- Theatrical release poster
- Directed by: Lesley Selander
- Screenplay by: Harrison Jacobs J. Benton Cheney
- Produced by: Harry Sherman
- Starring: William Boyd Russell Hayden Andy Clyde Evelyn Brent Victor Jory Morris Ankrum Cara Williams
- Cinematography: Russell Harlan
- Edited by: Carroll Lewis
- Music by: John Leipold
- Production company: Harry Sherman Productions
- Distributed by: Paramount Pictures
- Release date: August 8, 1941;
- Running time: 79 minutes
- Country: United States
- Language: English

= Wide Open Town =

1941 film by Lesley Selander

Wide Open Town is a 1941 American Western film directed by Lesley Selander and written by Harrison Jacobs and J. Benton Cheney. The film stars William Boyd, Russell Hayden, Andy Clyde, Evelyn Brent, Victor Jory, Morris Ankrum and Cara Williams. The film was released on August 8, 1941, by Paramount Pictures.

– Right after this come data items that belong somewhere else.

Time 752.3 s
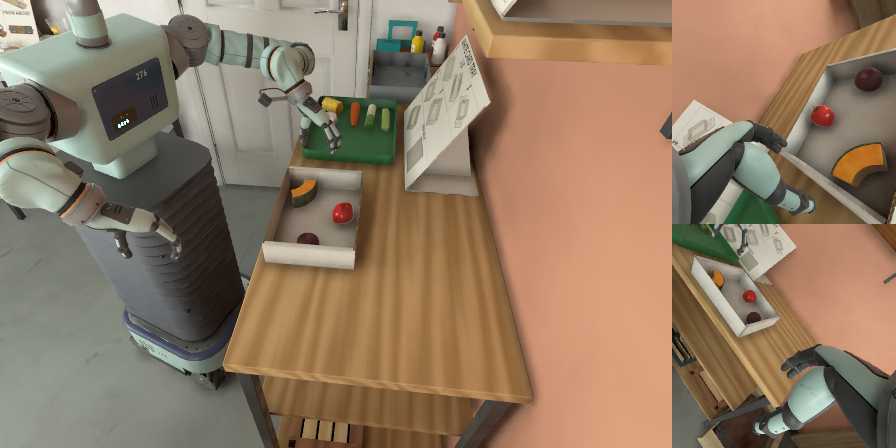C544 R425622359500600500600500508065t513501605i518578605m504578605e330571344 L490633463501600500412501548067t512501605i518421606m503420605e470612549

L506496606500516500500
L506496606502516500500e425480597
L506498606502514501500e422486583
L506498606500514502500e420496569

This film marked Bernice Kay's feature film debut. She appeared in later films as Cara Williams.

==Plot==
Hoppy along with Lucky and California are looking for their stolen cattle and arrive in a town run by outlaws led by Belle Langtry, after stopping the gang's attempt to damage the local printing business, Hoppy is made sheriff. Then Hoppy sets a trap to catch one of the rustlers, but lets him go with hope that he will lead Hoppy to the rest of the gang.

== Cast ==
- William Boyd as Hopalong Cassidy
- Russell Hayden as Lucky Jenkins
- Andy Clyde as California Carlson
- Evelyn Brent as Belle Langtry
- Victor Jory as Steve Fraser
- Morris Ankrum as Jim Stuart
- Cara Williams as Joan Stuart
- Kenneth Harlan as Tom Wilson
- Roy Barcroft as Henchman Red
- Glenn Strange as Henchman Ed Stark
- Ed Cassidy as Brad Jackson
- Jack Rockwell as Rancher

==Bibliography==
- Fetrow, Alan G. Feature Films, 1940-1949: a United States Filmography. McFarland, 1994.